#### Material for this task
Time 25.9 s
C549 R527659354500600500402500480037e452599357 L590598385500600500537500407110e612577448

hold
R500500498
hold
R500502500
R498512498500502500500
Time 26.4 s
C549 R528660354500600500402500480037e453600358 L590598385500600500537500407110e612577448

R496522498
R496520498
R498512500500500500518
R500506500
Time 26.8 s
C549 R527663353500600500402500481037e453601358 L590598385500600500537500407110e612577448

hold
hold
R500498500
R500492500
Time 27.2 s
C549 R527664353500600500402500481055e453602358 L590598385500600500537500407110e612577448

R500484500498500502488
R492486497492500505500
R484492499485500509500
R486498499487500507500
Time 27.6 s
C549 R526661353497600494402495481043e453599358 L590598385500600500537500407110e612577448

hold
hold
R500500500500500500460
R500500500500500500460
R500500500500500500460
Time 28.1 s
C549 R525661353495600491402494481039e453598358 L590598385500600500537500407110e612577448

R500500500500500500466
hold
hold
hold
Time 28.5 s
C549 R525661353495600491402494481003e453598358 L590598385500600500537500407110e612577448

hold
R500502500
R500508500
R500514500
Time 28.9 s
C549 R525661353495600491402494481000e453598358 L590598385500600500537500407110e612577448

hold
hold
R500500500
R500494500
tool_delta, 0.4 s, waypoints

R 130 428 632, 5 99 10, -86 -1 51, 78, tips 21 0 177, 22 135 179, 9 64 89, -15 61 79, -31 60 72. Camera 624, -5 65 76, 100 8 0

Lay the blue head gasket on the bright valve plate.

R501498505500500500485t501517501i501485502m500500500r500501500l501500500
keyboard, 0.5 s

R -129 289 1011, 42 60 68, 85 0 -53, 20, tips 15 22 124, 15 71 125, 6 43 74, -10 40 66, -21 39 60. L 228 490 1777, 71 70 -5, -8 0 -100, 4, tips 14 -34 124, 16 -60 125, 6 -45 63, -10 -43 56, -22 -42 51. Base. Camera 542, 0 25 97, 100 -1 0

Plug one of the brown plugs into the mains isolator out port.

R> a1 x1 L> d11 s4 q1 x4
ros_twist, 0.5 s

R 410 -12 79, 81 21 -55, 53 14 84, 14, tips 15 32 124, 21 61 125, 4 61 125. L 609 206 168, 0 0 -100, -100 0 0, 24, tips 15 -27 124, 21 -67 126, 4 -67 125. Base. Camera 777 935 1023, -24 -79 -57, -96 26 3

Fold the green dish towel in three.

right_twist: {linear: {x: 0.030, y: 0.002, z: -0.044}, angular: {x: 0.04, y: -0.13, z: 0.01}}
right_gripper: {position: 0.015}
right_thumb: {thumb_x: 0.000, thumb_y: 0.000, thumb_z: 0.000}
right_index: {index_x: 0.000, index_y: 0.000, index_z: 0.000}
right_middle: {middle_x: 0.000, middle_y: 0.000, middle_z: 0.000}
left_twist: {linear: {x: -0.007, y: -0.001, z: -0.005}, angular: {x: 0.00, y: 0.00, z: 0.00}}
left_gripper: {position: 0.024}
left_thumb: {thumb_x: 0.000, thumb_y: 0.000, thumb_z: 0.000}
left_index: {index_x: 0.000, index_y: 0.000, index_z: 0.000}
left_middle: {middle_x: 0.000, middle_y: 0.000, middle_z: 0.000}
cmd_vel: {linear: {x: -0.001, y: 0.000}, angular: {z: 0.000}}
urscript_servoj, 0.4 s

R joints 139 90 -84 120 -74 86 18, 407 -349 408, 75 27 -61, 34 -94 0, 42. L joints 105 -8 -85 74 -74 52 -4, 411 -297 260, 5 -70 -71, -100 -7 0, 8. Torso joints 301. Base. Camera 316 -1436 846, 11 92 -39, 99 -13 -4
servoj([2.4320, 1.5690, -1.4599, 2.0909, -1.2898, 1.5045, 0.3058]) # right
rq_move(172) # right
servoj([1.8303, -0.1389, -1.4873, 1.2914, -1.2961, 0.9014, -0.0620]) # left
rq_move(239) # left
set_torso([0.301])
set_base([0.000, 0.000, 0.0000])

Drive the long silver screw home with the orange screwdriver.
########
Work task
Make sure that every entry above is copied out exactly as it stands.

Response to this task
Time 25.9 s
C549 R527659354500600500402500480037e452599357 L590598385500600500537500407110e612577448

hold
R500500498
hold
R500502500
R498512498500502500500
Time 26.4 s
C549 R528660354500600500402500480037e453600358 L590598385500600500537500407110e612577448

R496522498
R496520498
R498512500500500500518
R500506500
Time 26.8 s
C549 R527663353500600500402500481037e453601358 L590598385500600500537500407110e612577448

hold
hold
R500498500
R500492500
Time 27.2 s
C549 R527664353500600500402500481055e453602358 L590598385500600500537500407110e612577448

R500484500498500502488
R492486497492500505500
R484492499485500509500
R486498499487500507500
Time 27.6 s
C549 R526661353497600494402495481043e453599358 L590598385500600500537500407110e612577448

hold
hold
R500500500500500500460
R500500500500500500460
R500500500500500500460
Time 28.1 s
C549 R525661353495600491402494481039e453598358 L590598385500600500537500407110e612577448

R500500500500500500466
hold
hold
hold
Time 28.5 s
C549 R525661353495600491402494481003e453598358 L590598385500600500537500407110e612577448

hold
R500502500
R500508500
R500514500
Time 28.9 s
C549 R525661353495600491402494481000e453598358 L590598385500600500537500407110e612577448

hold
hold
R500500500
R500494500
tool_delta, 0.4 s, waypoints

R 130 428 632, 5 99 10, -86 -1 51, 78, tips 21 0 177, 22 135 179, 9 64 89, -15 61 79, -31 60 72. Camera 624, -5 65 76, 100 8 0

Lay the blue head gasket on the bright valve plate.

R501498505500500500485t501517501i501485502m500500500r500501500l501500500
keyboard, 0.5 s

R -129 289 1011, 42 60 68, 85 0 -53, 20, tips 15 22 124, 15 71 125, 6 43 74, -10 40 66, -21 39 60. L 228 490 1777, 71 70 -5, -8 0 -100, 4, tips 14 -34 124, 16 -60 125, 6 -45 63, -10 -43 56, -22 -42 51. Base. Camera 542, 0 25 97, 100 -1 0

Plug one of the brown plugs into the mains isolator out port.

R> a1 x1 L> d11 s4 q1 x4
ros_twist, 0.5 s

R 410 -12 79, 81 21 -55, 53 14 84, 14, tips 15 32 124, 21 61 125, 4 61 125. L 609 206 168, 0 0 -100, -100 0 0, 24, tips 15 -27 124, 21 -67 126, 4 -67 125. Base. Camera 777 935 1023, -24 -79 -57, -96 26 3

Fold the green dish towel in three.

right_twist: {linear: {x: 0.030, y: 0.002, z: -0.044}, angular: {x: 0.04, y: -0.13, z: 0.01}}
right_gripper: {position: 0.015}
right_thumb: {thumb_x: 0.000, thumb_y: 0.000, thumb_z: 0.000}
right_index: {index_x: 0.000, index_y: 0.000, index_z: 0.000}
right_middle: {middle_x: 0.000, middle_y: 0.000, middle_z: 0.000}
left_twist: {linear: {x: -0.007, y: -0.001, z: -0.005}, angular: {x: 0.00, y: 0.00, z: 0.00}}
left_gripper: {position: 0.024}
left_thumb: {thumb_x: 0.000, thumb_y: 0.000, thumb_z: 0.000}
left_index: {index_x: 0.000, index_y: 0.000, index_z: 0.000}
left_middle: {middle_x: 0.000, middle_y: 0.000, middle_z: 0.000}
cmd_vel: {linear: {x: -0.001, y: 0.000}, angular: {z: 0.000}}
urscript_servoj, 0.4 s

R joints 139 90 -84 120 -74 86 18, 407 -349 408, 75 27 -61, 34 -94 0, 42. L joints 105 -8 -85 74 -74 52 -4, 411 -297 260, 5 -70 -71, -100 -7 0, 8. Torso joints 301. Base. Camera 316 -1436 846, 11 92 -39, 99 -13 -4
servoj([2.4320, 1.5690, -1.4599, 2.0909, -1.2898, 1.5045, 0.3058]) # right
rq_move(172) # right
servoj([1.8303, -0.1389, -1.4873, 1.2914, -1.2961, 0.9014, -0.0620]) # left
rq_move(239) # left
set_torso([0.301])
set_base([0.000, 0.000, 0.0000])

Drive the long silver screw home with the orange screwdriver.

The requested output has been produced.